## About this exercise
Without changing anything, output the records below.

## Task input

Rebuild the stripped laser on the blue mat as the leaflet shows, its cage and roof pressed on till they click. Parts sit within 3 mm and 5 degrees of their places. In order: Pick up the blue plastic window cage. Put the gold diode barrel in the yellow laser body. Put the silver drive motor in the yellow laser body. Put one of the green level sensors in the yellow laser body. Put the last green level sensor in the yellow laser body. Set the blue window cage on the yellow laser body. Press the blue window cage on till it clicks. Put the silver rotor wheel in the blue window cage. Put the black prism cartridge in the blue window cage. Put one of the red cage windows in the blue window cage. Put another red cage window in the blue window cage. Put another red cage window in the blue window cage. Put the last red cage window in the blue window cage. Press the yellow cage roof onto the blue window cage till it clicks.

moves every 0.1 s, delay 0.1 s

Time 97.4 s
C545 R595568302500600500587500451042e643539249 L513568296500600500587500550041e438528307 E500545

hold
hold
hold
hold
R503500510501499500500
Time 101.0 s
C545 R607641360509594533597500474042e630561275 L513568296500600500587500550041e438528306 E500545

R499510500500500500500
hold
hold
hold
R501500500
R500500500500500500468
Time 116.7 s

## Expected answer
Rebuild the stripped laser on the blue mat as the leaflet shows, its cage and roof pressed on till they click. Parts sit within 3 mm and 5 degrees of their places. In order: Pick up the blue plastic window cage. Put the gold diode barrel in the yellow laser body. Put the silver drive motor in the yellow laser body. Put one of the green level sensors in the yellow laser body. Put the last green level sensor in the yellow laser body. Set the blue window cage on the yellow laser body. Press the blue window cage on till it clicks. Put the silver rotor wheel in the blue window cage. Put the black prism cartridge in the blue window cage. Put one of the red cage windows in the blue window cage. Put another red cage window in the blue window cage. Put another red cage window in the blue window cage. Put the last red cage window in the blue window cage. Press the yellow cage roof onto the blue window cage till it clicks.

moves every 0.1 s, delay 0.1 s

Time 97.4 s
C545 R595568302500600500587500451042e643539249 L513568296500600500587500550041e438528307 E500545

hold
hold
hold
hold
R503500510501499500500
Time 101.0 s
C545 R607641360509594533597500474042e630561275 L513568296500600500587500550041e438528306 E500545

R499510500500500500500
hold
hold
hold
R501500500
R500500500500500500468
Time 116.7 s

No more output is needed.